Re-examine your own and the responses of others, then comment on what YOU individually learned, how and what you wish You could learned more, Your evaluation of Your own efforts in the course on reading assignments, blog entries and projects.

If You had to teach the course next year, how would You proceed?

Tolstoi gets into everyone’s mind, even Laska’s-the dog. Yet each sees the world and events in a different light. Tolstoi sees the irony, hypocrisy, and superficiality of conventions-societal, religious, legal. He also employs a technique called “defamiliarization” in which a common occurrence is presented from a unique perspective so that we the readers can experience the old and familiar in a refreshingly new way.  What have you learned from Books 5 and 6?

Forgive and forget?

There is lots of forgiving going around, but also haymowing, death anxiety, moth killing divorce lawyers, kids running wild, and the contrast of one family dissolving while another gets ready to tie the knot. And what about Vronsky’s suicide attempt-Anna being pregnant-and so much more? Can anyone sum up this chaos in 250-300 words?

Tolstoi builds his novel on contrasts and comparisons, Anna and Kitty, Vronsky and Levin, Petersburg and Moscow and many more. By bringing his main characters into contact with one another he highlights them for us the reader. Choose one of the comparisons-contrasts and comment on who emerges in a more favorable light.


One member of each group should describe in 100 words or less the project, provide a link or access to the project, identify all contributors and if possible indicate the major contributions of each to the final project. The project description and link should be posted the evening before class.

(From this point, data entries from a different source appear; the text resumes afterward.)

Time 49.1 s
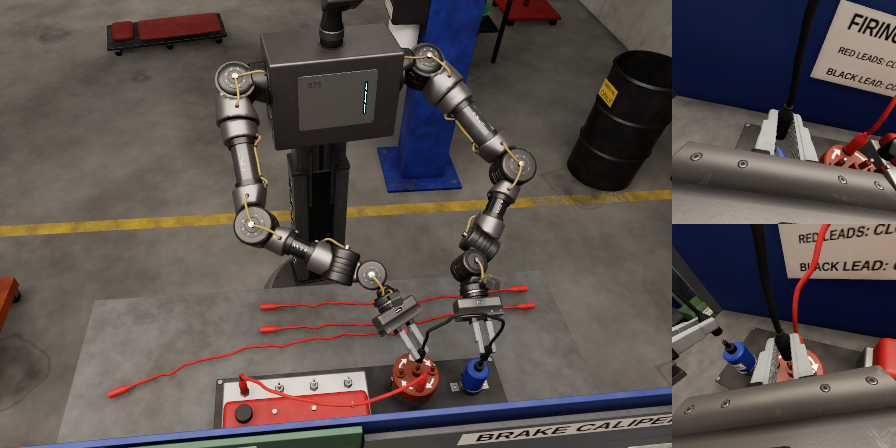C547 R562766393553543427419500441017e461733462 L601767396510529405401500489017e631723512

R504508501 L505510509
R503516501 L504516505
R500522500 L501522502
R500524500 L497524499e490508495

“But here begins a new account,… It might make  the subject of a new story.” Write a 250 word proposal for this sequel suggesting a title and outlining the future of Raskolnikov. Be sure to make his final dream a central part of the action or serve as a central theme of your own creation.

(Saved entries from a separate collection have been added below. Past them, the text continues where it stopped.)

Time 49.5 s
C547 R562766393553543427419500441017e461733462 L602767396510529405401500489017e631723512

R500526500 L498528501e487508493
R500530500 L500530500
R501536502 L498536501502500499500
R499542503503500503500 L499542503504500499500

The first eight respondents to the blog must provide a compelling argument as to the  offensive nature of the work and reasons it should not be placed in the hands of easily influenced adolescents. Beginning with blog post #9 mount a vigorous defense of the work.

Crime and Slime

The novel which begins with a simple murder turns into a melting pot of characters and sub-plots: Sonya and redemption, Dunya and female courage,  Porfiry and criminal investigation, Luzhin and exploitation, and even poor Raskolnikov and his search for meaning. So pick a plot and share your thoughts.


Contrast Raskolnikov’s theory of the Extraordinary Man with Sonya’s alternative.

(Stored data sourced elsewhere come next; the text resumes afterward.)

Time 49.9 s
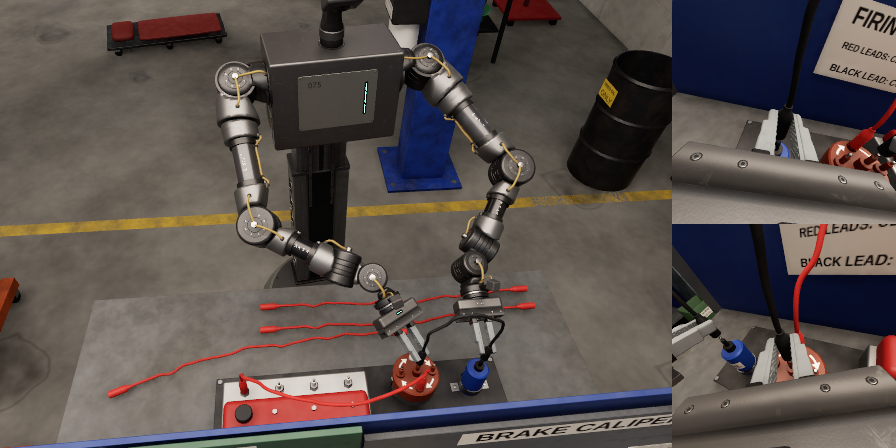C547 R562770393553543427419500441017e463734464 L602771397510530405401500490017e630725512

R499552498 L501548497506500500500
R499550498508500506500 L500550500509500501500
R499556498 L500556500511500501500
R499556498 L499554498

Where does one begin? Is the novel a search for motive? What drives Raskolnikov? Is it simple arithmetic-kill the old lady and use the money for good?  How close is this to a perfect crime? How does the killing of Lizaveta complicate the moral issue? Does Raskolnikov care too much for others to be a real man of decisive action? What is the meaning of dreams in real life and in literature?   Answer any of mine or raise your own and answer it.

As an alternative to the despicable actions and words of the Underground man, Dostoevsky provides us with a prostitute whose actions speak louder than words. What is the answer to the Underground Man’s ranting and ravings? Is it important or even essential that the response resides in a woman, and that she is an innocent victim?